Já é fato que treinar demais e descansar pouco causa problemas como insônia, enfraquecimento da imunidade e dores musculares. Mas os malefícios podem ir além. Cientistas brasileiros estão em busca dos efeitos do exercício físico excessivo no coração e no fígado.
Pesquisadores da Universidade Estadual de São Paulo (USP) e da Universidade Estadual de Campinas (Unicamp) reuniram as suas principais descobertas sobre o tema em um artigo publicado recentemente no periódico Cytokine. As pesquisas receberam apoio da Fundação de Amparo à Pesquisa do Estado de São Paulo (Fapesp).
Em testes realizados com camundongos, coração, fígado, músculos e sistema nervoso mostraram alterações (algumas prejudiciais) após treinos muito intensos. Os exames incluíram corridas no plano, na subida e na descida por oito semanas.
Nos músculos, as células demonstraram mais dificuldade em captar a glicose no sangue. Na descida, por exemplo, os animais apresentaram ainda sinais de atrofia e má formação de proteínas no interior das células.
Novos testes mostraram que, como as células musculares mostraram maior dificuldade de captar glicose, o fígado ajudou o organismo a aumentar o estoque.
Por outro lado, os cientistas constataram também maior acúmulo de gordura no fígado e sinais de inflamação (esteato-hepatite). Isto pode estar relacionado à atuação compensatória do fígado na administração do estoque de glicose, mas isso ainda não foi confirmado.
“O aumento da gordura no fígado é muito ruim, pois tem relação com uma série de doenças, como obesidade e diabetes. Mas é importante destacar que, nos experimentos, não constatamos essas doenças, apenas o acúmulo de gordura”, destaca Adelino Sanchez Ramos da Silva, coordenador da pesquisa e professor da USP.

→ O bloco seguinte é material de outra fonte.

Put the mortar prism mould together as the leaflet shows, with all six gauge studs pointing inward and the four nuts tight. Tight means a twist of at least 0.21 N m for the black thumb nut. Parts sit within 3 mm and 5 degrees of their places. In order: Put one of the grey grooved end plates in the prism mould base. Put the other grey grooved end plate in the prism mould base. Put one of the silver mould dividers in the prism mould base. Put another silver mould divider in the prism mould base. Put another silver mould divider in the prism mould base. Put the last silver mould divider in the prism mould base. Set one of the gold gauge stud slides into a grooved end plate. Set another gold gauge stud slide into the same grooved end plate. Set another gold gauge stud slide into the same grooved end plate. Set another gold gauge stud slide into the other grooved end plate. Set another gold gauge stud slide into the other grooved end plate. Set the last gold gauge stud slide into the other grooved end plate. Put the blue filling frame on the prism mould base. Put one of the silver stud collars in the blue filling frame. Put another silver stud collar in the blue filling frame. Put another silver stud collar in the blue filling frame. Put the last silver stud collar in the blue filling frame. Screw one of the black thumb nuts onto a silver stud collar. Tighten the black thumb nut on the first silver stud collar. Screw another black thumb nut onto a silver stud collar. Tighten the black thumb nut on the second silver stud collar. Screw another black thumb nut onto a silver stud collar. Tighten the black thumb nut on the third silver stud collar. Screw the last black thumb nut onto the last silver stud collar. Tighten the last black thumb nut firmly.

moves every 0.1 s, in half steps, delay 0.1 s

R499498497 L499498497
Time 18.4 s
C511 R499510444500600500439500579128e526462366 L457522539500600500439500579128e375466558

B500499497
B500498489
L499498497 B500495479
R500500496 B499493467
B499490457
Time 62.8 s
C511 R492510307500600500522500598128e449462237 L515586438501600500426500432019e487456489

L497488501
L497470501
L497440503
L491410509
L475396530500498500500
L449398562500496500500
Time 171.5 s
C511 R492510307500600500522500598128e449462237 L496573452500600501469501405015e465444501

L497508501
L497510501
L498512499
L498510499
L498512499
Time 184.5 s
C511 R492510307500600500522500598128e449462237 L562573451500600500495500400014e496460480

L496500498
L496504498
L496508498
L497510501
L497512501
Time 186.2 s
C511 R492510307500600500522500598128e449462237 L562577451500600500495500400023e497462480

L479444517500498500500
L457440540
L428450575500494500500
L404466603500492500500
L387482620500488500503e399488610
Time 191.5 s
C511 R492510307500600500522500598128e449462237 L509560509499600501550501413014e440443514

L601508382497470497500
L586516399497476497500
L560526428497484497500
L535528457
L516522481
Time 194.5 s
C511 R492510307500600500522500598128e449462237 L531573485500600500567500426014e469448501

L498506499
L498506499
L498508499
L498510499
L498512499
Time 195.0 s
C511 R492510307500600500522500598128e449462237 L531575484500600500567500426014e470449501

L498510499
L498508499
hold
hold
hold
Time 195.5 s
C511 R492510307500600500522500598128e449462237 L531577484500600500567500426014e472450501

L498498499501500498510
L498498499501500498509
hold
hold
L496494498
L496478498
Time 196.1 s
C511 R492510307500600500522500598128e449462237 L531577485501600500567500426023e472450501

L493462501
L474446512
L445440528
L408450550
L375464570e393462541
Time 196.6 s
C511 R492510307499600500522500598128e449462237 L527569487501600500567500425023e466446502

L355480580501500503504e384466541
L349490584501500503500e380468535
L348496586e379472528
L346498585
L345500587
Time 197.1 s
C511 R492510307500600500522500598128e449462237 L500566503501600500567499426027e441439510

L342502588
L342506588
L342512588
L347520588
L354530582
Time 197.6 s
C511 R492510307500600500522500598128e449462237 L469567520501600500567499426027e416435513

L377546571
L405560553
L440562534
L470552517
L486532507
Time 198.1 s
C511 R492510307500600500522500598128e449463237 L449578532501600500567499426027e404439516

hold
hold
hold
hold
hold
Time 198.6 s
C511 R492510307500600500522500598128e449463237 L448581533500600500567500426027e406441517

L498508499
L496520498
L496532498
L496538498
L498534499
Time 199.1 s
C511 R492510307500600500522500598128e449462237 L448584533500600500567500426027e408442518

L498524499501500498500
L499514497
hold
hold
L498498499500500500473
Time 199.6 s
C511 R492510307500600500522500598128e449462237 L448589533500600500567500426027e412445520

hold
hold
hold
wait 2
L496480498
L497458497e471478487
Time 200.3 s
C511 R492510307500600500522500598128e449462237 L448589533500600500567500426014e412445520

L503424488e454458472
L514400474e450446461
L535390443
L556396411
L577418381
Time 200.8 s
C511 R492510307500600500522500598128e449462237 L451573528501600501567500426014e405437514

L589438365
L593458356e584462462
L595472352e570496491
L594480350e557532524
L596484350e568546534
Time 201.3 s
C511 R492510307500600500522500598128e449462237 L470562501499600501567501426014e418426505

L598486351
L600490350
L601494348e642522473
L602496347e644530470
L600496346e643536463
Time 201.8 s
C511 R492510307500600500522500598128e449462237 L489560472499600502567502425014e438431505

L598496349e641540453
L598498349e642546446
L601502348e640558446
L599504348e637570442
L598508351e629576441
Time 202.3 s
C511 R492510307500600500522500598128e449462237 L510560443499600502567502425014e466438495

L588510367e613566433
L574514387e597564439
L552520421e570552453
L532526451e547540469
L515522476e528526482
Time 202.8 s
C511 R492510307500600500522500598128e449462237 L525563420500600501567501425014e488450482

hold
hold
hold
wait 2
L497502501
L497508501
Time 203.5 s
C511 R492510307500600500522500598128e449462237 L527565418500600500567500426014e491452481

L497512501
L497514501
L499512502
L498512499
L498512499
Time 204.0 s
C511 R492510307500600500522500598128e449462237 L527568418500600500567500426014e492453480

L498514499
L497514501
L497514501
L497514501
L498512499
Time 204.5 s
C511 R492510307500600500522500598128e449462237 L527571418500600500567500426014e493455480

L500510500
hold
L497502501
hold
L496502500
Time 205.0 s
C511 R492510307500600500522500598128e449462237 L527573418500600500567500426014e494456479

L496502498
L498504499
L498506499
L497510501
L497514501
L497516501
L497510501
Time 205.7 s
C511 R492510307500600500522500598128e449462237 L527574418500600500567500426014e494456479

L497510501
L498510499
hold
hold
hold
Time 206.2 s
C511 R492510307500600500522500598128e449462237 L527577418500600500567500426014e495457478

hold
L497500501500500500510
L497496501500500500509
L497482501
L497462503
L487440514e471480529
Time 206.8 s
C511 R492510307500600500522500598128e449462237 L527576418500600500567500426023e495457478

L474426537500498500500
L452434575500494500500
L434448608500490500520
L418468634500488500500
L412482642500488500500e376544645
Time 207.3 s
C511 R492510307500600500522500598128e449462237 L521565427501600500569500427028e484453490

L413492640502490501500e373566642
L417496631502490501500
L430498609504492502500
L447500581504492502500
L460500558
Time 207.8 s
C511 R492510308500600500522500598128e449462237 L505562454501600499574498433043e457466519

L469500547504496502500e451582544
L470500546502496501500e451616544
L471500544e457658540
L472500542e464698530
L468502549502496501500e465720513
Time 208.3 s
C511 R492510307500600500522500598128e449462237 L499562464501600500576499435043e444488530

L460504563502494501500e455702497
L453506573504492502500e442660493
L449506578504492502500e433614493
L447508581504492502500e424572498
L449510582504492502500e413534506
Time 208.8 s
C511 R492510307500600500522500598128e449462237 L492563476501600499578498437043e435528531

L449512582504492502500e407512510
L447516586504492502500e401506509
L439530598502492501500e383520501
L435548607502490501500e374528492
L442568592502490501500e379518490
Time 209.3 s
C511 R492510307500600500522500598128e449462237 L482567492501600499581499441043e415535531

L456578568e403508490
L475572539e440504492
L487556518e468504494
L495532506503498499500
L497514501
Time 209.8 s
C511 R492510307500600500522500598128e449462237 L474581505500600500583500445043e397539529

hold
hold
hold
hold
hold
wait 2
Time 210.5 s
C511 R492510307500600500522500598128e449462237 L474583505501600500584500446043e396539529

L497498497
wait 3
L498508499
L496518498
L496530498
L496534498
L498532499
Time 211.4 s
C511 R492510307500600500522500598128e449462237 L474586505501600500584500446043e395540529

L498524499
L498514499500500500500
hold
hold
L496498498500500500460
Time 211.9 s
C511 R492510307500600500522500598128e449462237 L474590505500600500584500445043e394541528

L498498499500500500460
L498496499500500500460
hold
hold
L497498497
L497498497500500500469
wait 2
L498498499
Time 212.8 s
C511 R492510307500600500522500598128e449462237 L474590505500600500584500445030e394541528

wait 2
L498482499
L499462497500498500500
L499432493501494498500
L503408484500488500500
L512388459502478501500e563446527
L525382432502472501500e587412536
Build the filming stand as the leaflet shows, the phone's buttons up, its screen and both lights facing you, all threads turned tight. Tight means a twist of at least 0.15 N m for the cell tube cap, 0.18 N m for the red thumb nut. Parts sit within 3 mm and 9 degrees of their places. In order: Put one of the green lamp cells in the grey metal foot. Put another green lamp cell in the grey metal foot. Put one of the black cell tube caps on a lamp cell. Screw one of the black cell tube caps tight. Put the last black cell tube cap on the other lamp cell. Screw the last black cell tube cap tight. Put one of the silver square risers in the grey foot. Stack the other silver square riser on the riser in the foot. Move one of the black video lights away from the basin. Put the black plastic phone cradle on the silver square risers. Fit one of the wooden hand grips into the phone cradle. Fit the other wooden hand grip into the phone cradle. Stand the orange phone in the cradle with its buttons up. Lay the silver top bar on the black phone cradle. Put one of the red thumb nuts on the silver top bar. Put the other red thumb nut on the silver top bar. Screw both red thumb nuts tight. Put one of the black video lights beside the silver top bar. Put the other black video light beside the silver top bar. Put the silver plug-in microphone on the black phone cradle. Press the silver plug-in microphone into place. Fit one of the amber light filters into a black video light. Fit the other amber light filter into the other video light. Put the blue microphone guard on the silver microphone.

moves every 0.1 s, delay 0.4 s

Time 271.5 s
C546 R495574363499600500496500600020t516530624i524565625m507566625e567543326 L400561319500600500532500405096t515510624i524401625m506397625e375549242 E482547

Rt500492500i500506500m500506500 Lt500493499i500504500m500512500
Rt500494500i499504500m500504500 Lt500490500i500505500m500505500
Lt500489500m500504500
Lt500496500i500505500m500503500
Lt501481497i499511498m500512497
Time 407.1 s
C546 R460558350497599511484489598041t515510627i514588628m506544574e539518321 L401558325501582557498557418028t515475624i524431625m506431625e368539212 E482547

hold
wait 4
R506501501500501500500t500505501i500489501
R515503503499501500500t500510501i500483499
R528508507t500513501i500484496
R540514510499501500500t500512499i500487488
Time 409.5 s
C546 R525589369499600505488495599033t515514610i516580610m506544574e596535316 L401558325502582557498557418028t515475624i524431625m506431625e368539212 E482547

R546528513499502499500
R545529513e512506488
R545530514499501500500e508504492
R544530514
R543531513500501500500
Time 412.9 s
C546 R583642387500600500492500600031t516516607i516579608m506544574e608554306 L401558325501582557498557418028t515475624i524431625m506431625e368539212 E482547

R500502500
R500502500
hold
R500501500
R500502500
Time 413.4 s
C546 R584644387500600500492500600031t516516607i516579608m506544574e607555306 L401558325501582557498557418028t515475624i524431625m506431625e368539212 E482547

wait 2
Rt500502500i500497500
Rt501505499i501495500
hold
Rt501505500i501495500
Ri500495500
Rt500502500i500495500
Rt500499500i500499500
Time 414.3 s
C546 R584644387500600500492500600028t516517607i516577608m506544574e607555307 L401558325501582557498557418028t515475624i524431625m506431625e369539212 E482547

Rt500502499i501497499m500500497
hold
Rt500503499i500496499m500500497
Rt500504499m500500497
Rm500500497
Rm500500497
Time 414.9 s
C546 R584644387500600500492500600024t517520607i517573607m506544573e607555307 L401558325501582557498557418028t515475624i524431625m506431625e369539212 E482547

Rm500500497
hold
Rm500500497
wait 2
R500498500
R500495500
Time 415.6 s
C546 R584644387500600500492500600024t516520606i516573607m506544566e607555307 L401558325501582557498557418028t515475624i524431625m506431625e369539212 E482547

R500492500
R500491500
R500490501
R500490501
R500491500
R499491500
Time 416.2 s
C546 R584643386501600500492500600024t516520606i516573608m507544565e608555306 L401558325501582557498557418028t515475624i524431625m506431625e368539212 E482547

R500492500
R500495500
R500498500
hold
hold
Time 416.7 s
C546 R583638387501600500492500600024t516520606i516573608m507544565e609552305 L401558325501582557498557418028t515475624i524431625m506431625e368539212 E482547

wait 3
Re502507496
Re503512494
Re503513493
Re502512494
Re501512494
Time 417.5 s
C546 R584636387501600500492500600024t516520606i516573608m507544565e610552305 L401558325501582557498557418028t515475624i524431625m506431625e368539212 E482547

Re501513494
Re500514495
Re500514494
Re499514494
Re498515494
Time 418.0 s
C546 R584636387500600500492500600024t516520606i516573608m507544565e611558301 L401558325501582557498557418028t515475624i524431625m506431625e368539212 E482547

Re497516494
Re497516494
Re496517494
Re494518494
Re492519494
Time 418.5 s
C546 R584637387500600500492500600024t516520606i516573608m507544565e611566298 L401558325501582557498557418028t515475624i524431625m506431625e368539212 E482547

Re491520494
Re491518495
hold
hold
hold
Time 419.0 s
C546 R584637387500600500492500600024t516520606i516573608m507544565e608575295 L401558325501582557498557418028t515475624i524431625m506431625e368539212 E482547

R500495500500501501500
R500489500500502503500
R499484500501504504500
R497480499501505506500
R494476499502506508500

Até mesmo o coração incrementou a sua participação na captação da glicose, com um maior acúmulo da substância em seus tecidos. Mas, como efeito negativo no coração, após as oito semanas de treino excessivo, foi observado também sinais de fibrose no ventrículo esquerdo.
Tanto neste órgão, quanto no fígado, sangue e músculos, foram detectados ainda marcadores inflamatórios.
Um período de descanso de duas semanas fez com que os camundongos recuperassem o seu peso e apetite, duas alterações clássicas no estudo dos exercícios de intensidade.
O importante papel das citocinas
Uma outra inovação proposta pelos pesquisadores diz respeito ao papel das citocinas. Uma explicação aceita na literatura científica até agora é a de que as citocinas seriam liberadas com o exercício excessivo, levando a várias mudanças no organismo e à queda na performance.
A hipótese da citocina considera que um desequilíbrio envolvendo exercício excessivo e recuperação inadequada induz trauma musculoesquelético, aumentando a produção e liberação de citocinas pró-inflamatórias, principalmente interleucina 6 (IL-6), fator de necrose tumoral alfa (TNF-alfa), e interleucina 1 beta (IL-1beta), que interagem com diferentes sistemas orgânicos, iniciando a maioria dos sinais e sintomas ligados ao decréscimo de performance.
Este estudo utilizou dados recentes para discutir as bases científicas da teoria das citocinas de Smith e destacou que os efeitos adversos do exercício excessivo vão além do declínio do desempenho, propondo uma abordagem de múltiplos órgãos para essa questão.
Essas descobertas recentes permitirão que treinadores e fisiologistas do exercício desenvolvam estratégias para evitar resultados adversos crônicos induzidos pelo exercício exagerado.
Entretanto, os estudos liderados pelo pesquisador Adelino Silva vem demonstrando que, mesmo quando as citocinas já estão em níveis normais após uma série de exercícios, a performance pode continuar prejudicada.
Assim, os cientistas brasileiros defendem que as citocinas não são a única explicação para a queda na performance. Portanto, a busca por outras justificativas continua.